An approval gate that only guards the UI
The human-in-the-loop check is enforced in the component that renders the confirm button. The function that actually performs the action stays exported and callable - with no guard - from anywhere else in the codebase.
function ApprovalDrawer() {
if (!confirmed) return null;
dispatchAction(payload); // guarded only here, at the call site
}
// ...but the same function is exported and reachable unguarded
export function dispatchAction(p) { /* writes to the system of record */ }Illustrative — renamed and simplified, not from any specific codebase.Model output reaching a privileged action unvalidated
LLM-generated JSON is cast straight to a typed object instead of being parsed and validated, then its fields are handed to a state-changing call. A hallucinated or injected value flows through untouched.

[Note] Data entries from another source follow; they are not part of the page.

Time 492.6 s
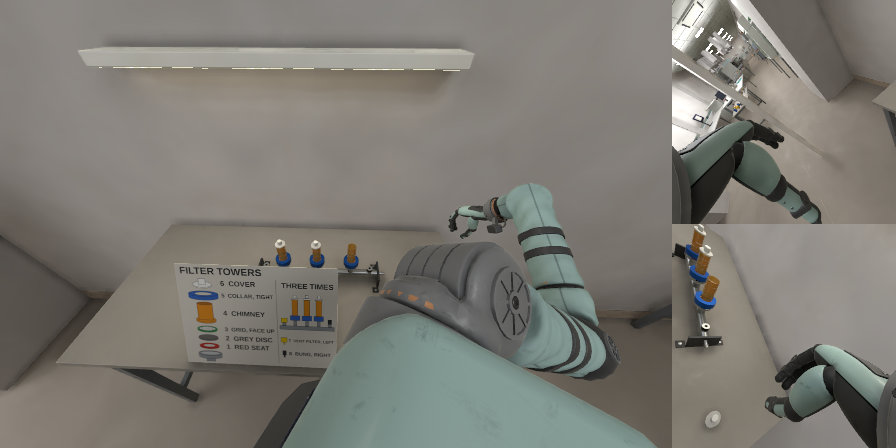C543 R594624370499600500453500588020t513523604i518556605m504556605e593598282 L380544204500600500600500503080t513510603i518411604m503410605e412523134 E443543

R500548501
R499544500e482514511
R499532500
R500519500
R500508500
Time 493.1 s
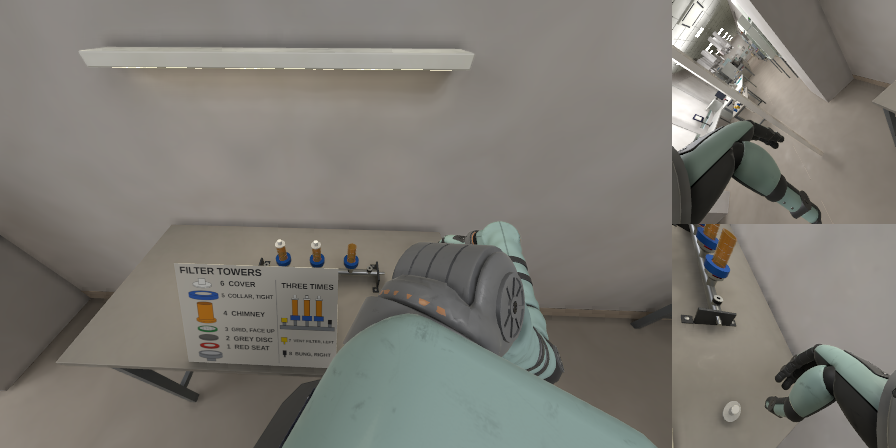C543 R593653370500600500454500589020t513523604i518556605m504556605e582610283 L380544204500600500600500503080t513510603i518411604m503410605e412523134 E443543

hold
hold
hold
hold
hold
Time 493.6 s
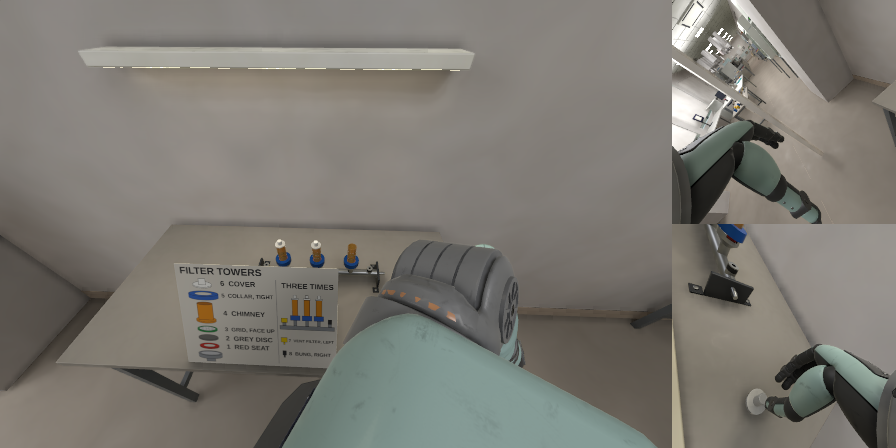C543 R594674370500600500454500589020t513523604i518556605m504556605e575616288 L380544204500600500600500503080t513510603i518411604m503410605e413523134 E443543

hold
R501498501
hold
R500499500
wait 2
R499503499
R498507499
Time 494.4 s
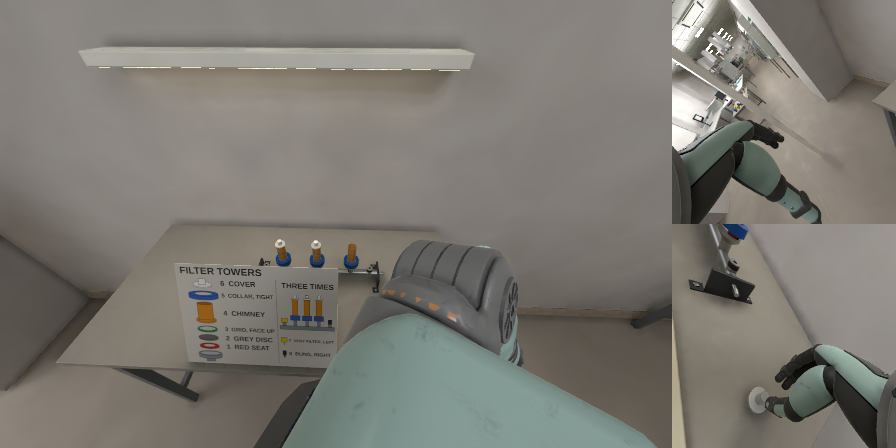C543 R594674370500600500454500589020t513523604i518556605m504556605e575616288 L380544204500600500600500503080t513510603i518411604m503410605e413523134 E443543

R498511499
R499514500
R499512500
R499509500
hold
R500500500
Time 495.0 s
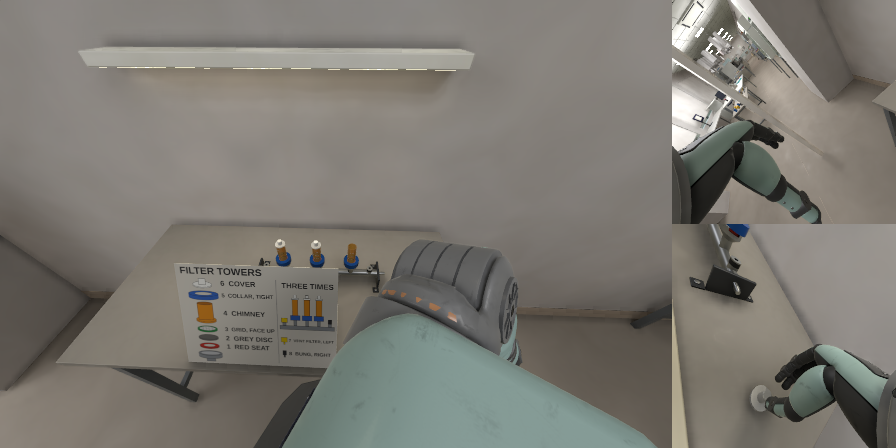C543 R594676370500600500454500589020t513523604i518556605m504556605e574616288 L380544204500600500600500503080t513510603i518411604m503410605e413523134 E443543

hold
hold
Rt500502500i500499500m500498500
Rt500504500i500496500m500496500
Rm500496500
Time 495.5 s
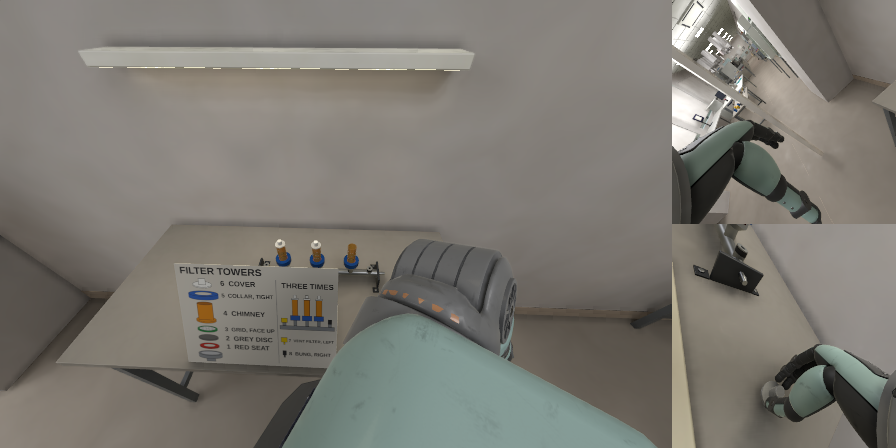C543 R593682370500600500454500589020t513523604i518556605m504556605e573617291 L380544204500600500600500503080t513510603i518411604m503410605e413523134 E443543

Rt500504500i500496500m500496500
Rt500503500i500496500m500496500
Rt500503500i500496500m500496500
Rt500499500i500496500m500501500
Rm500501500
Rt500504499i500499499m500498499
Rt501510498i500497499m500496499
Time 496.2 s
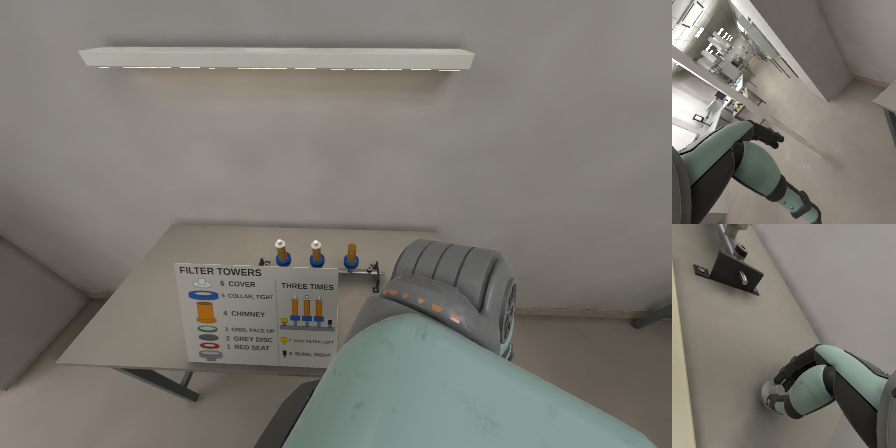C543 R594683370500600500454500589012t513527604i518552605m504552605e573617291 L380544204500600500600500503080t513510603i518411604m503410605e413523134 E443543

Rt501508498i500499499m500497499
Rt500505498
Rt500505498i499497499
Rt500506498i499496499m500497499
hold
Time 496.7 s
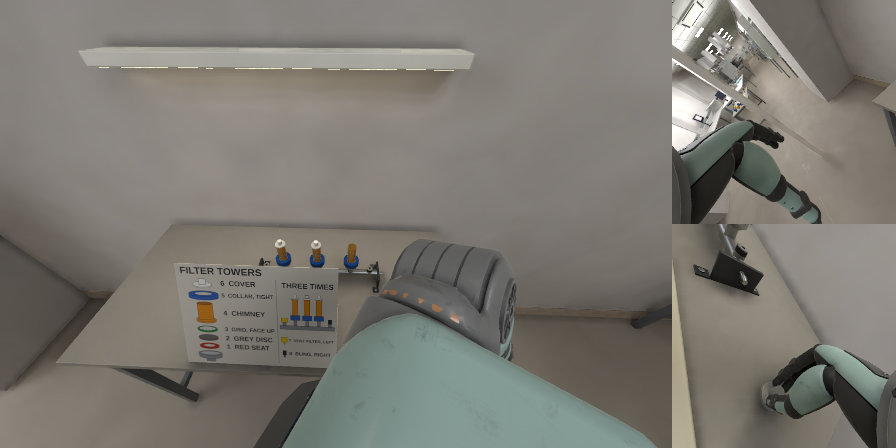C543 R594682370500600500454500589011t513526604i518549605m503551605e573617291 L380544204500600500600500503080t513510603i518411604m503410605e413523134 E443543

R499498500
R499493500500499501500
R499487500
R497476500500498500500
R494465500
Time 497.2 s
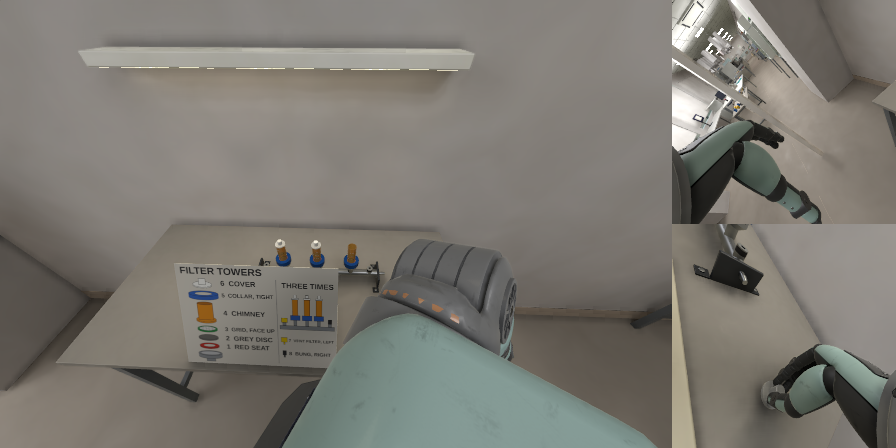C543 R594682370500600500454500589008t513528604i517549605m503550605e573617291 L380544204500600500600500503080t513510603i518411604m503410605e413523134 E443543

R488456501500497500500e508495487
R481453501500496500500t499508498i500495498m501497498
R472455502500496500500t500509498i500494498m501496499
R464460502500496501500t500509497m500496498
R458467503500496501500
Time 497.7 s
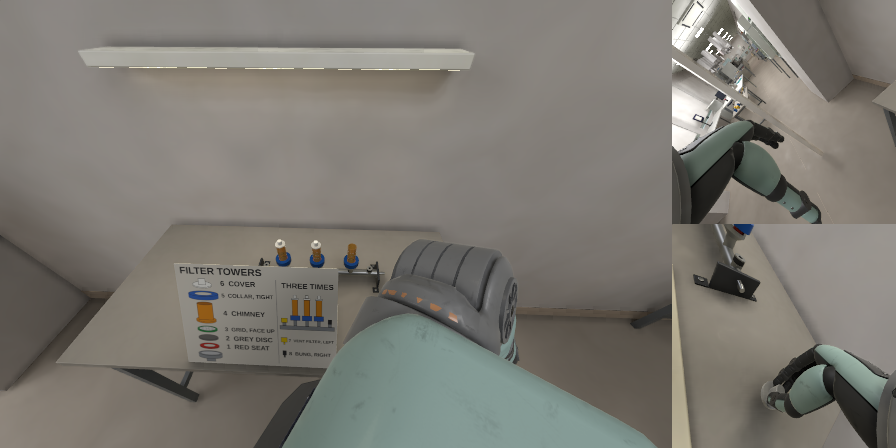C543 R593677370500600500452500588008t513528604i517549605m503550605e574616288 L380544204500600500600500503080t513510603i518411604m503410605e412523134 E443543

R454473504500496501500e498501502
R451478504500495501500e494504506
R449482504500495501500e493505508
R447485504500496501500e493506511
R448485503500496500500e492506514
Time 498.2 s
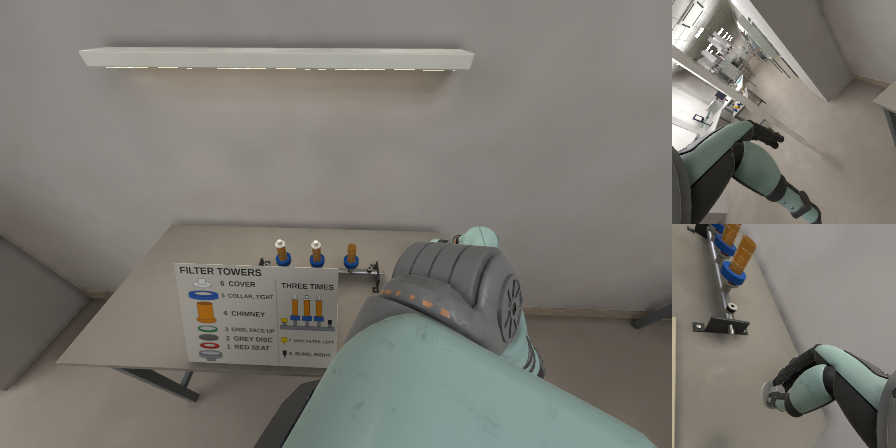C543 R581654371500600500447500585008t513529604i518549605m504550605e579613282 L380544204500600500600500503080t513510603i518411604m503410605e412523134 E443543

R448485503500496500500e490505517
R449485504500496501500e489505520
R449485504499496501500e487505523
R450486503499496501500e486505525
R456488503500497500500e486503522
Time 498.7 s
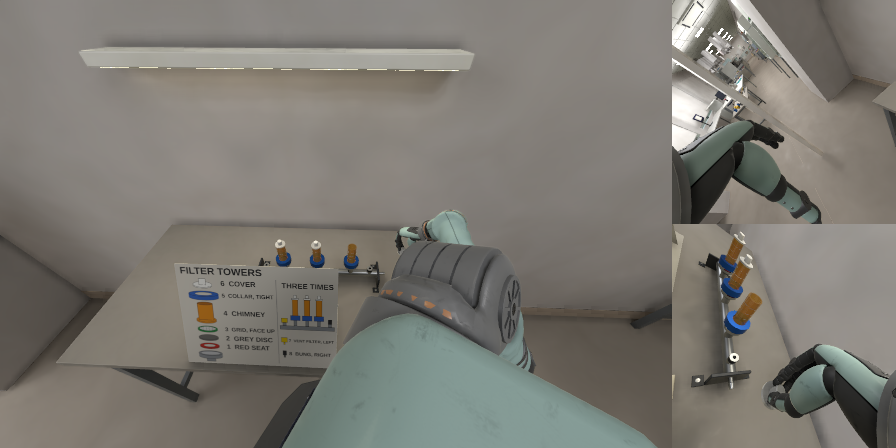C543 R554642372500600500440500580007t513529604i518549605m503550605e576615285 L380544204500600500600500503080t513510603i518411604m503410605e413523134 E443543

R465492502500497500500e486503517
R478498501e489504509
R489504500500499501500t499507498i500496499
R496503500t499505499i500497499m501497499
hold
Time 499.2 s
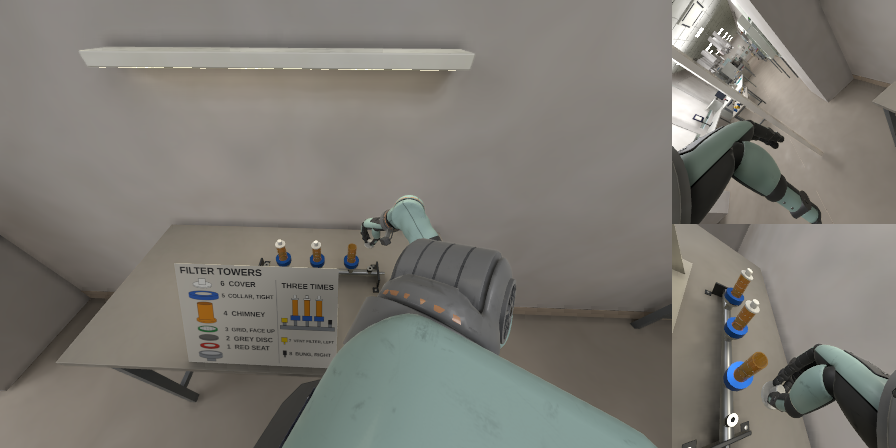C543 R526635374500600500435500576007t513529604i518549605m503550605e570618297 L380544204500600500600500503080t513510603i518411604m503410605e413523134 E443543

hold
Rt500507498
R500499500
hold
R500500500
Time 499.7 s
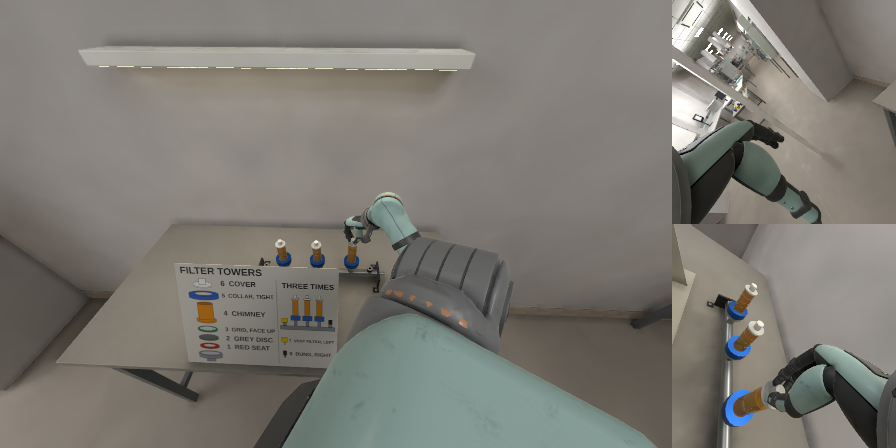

// model output trusted as a typed object — no schema check
const action = JSON.parse(llmResponse) as ActionRequest;
applyAction(action.target, action.args); // runs whatever the model producedIllustrative — renamed and simplified, not from any specific codebase.Which dimensions light up
The findings spread across twelve audit dimensions, but the weight is consistent: Core review, Documentation, QA & coverage, Security, and AI-codegen surface the most on nearly every run. The lighter dimensions - data migration, runtime verification, frontend - often come back empty, and YCAudit says so explicitly instead of going silent, which is its own kind of signal.
What the numbers say
AI writes the happy path well and skips the adversarial one almost completely. It fills secrets inline and defers the cleanup that never comes. It builds the guardrail at the call site and leaves the underlying function exposed. None of these are visible in a demo - they are visible in an audit. That gap, between "it works" and "it holds", is the whole reason to run a slow second pass before AI-generated code reaches anything real.